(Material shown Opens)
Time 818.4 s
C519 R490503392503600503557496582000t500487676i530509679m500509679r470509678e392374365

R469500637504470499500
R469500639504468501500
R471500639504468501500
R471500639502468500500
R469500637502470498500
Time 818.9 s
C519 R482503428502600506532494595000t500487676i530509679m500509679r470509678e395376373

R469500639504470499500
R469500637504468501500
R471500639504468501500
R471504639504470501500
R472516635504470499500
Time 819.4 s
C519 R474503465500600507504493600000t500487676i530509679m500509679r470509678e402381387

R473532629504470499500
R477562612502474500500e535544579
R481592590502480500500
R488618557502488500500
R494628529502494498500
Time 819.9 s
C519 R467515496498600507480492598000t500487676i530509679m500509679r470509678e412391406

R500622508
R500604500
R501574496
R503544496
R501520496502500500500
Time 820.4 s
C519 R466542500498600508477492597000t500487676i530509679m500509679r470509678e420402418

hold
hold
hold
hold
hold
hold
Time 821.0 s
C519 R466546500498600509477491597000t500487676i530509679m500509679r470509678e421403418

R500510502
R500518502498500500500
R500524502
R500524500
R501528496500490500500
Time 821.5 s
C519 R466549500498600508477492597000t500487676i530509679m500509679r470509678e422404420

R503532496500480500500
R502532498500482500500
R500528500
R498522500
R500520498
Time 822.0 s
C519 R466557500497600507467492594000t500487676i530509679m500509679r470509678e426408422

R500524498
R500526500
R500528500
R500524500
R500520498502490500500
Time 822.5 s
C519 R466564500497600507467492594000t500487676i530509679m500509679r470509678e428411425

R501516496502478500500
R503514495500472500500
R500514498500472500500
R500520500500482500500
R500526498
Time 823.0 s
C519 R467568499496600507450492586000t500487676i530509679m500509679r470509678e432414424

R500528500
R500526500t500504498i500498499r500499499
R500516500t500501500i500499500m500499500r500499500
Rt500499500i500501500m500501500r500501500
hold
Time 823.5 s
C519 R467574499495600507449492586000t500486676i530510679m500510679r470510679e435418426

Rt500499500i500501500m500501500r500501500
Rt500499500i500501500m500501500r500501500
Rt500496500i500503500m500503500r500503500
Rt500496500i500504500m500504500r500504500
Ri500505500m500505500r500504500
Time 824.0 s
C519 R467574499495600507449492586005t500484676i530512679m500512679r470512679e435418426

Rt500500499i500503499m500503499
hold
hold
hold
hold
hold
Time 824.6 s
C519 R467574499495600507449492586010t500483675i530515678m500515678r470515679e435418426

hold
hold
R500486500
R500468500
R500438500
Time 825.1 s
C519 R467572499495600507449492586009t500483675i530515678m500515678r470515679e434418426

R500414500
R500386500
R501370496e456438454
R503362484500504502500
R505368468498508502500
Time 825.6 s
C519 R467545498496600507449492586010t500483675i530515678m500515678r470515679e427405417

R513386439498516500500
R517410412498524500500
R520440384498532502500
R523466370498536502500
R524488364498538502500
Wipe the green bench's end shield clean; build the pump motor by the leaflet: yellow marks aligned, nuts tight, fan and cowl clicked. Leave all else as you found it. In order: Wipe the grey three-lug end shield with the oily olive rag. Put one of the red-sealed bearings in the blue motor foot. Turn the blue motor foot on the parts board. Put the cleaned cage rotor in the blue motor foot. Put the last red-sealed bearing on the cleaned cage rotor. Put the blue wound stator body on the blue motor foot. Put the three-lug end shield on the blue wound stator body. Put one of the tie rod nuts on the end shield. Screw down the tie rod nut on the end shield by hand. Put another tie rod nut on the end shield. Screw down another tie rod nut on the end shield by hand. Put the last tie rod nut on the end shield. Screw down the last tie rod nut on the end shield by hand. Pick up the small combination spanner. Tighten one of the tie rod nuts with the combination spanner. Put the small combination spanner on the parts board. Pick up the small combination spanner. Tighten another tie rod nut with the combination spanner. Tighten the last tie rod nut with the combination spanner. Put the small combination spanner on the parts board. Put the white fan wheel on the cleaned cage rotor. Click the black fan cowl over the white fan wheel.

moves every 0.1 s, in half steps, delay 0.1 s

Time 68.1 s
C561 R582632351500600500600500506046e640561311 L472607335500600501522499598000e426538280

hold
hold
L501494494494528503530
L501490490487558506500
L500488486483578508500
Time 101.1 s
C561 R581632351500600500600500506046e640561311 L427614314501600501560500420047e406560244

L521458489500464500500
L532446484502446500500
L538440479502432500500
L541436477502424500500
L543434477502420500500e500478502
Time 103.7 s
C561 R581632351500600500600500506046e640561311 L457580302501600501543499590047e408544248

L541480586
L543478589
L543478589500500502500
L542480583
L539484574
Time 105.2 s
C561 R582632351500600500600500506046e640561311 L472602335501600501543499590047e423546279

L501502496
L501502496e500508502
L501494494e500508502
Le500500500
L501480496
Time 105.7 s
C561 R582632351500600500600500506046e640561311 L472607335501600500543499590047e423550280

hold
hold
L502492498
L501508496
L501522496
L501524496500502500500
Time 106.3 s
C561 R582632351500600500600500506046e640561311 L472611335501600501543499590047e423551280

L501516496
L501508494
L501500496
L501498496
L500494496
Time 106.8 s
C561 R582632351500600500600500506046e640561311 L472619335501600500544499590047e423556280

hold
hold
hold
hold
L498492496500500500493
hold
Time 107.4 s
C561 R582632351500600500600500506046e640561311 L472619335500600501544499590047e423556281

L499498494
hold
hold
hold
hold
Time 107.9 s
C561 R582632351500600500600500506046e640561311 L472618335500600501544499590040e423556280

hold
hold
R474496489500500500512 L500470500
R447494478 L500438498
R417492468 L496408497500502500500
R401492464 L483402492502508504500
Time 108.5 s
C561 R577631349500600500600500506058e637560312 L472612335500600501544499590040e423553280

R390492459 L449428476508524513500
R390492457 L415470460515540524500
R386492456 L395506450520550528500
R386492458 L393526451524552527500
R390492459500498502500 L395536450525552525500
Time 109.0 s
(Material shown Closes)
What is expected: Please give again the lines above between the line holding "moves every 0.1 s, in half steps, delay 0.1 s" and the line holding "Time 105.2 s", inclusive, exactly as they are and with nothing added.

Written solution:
moves every 0.1 s, in half steps, delay 0.1 s

Time 68.1 s
C561 R582632351500600500600500506046e640561311 L472607335500600501522499598000e426538280

hold
hold
L501494494494528503530
L501490490487558506500
L500488486483578508500
Time 101.1 s
C561 R581632351500600500600500506046e640561311 L427614314501600501560500420047e406560244

L521458489500464500500
L532446484502446500500
L538440479502432500500
L541436477502424500500
L543434477502420500500e500478502
Time 103.7 s
C561 R581632351500600500600500506046e640561311 L457580302501600501543499590047e408544248

L541480586
L543478589
L543478589500500502500
L542480583
L539484574
Time 105.2 s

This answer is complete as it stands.